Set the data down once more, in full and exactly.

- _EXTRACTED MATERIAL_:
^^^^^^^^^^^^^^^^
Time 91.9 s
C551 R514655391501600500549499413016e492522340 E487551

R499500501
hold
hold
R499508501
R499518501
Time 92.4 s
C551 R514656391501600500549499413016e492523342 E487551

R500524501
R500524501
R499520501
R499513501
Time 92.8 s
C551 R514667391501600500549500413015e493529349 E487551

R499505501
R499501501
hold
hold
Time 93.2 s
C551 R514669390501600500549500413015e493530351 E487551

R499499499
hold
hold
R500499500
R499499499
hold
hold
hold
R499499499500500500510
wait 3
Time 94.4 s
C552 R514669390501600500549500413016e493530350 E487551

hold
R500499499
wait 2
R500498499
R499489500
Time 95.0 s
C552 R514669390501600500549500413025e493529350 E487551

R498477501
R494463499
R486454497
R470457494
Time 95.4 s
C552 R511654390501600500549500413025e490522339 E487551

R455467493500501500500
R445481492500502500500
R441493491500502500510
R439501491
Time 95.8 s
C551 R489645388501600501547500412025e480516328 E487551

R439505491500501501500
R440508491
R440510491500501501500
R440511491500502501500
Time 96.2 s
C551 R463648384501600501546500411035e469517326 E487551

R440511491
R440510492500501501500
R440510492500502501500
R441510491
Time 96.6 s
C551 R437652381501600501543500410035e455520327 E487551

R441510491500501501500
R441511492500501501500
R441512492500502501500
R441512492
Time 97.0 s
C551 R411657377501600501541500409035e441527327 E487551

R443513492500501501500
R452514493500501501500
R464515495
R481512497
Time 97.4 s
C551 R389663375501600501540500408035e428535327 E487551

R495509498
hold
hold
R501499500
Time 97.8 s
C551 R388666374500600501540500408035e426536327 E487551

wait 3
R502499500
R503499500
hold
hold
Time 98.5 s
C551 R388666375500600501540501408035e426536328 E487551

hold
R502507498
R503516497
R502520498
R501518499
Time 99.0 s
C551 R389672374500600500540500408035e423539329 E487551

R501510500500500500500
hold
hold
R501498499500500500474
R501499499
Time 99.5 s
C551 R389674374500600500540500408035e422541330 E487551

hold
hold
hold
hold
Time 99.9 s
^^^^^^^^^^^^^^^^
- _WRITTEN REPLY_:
Time 91.9 s
C551 R514655391501600500549499413016e492522340 E487551

R499500501
hold
hold
R499508501
R499518501
Time 92.4 s
C551 R514656391501600500549499413016e492523342 E487551

R500524501
R500524501
R499520501
R499513501
Time 92.8 s
C551 R514667391501600500549500413015e493529349 E487551

R499505501
R499501501
hold
hold
Time 93.2 s
C551 R514669390501600500549500413015e493530351 E487551

R499499499
hold
hold
R500499500
R499499499
hold
hold
hold
R499499499500500500510
wait 3
Time 94.4 s
C552 R514669390501600500549500413016e493530350 E487551

hold
R500499499
wait 2
R500498499
R499489500
Time 95.0 s
C552 R514669390501600500549500413025e493529350 E487551

R498477501
R494463499
R486454497
R470457494
Time 95.4 s
C552 R511654390501600500549500413025e490522339 E487551

R455467493500501500500
R445481492500502500500
R441493491500502500510
R439501491
Time 95.8 s
C551 R489645388501600501547500412025e480516328 E487551

R439505491500501501500
R440508491
R440510491500501501500
R440511491500502501500
Time 96.2 s
C551 R463648384501600501546500411035e469517326 E487551

R440511491
R440510492500501501500
R440510492500502501500
R441510491
Time 96.6 s
C551 R437652381501600501543500410035e455520327 E487551

R441510491500501501500
R441511492500501501500
R441512492500502501500
R441512492
Time 97.0 s
C551 R411657377501600501541500409035e441527327 E487551

R443513492500501501500
R452514493500501501500
R464515495
R481512497
Time 97.4 s
C551 R389663375501600501540500408035e428535327 E487551

R495509498
hold
hold
R501499500
Time 97.8 s
C551 R388666374500600501540500408035e426536327 E487551

wait 3
R502499500
R503499500
hold
hold
Time 98.5 s
C551 R388666375500600501540501408035e426536328 E487551

hold
R502507498
R503516497
R502520498
R501518499
Time 99.0 s
C551 R389672374500600500540500408035e423539329 E487551

R501510500500500500500
hold
hold
R501498499500500500474
R501499499
Time 99.5 s
C551 R389674374500600500540500408035e422541330 E487551

hold
hold
hold
hold
Time 99.9 s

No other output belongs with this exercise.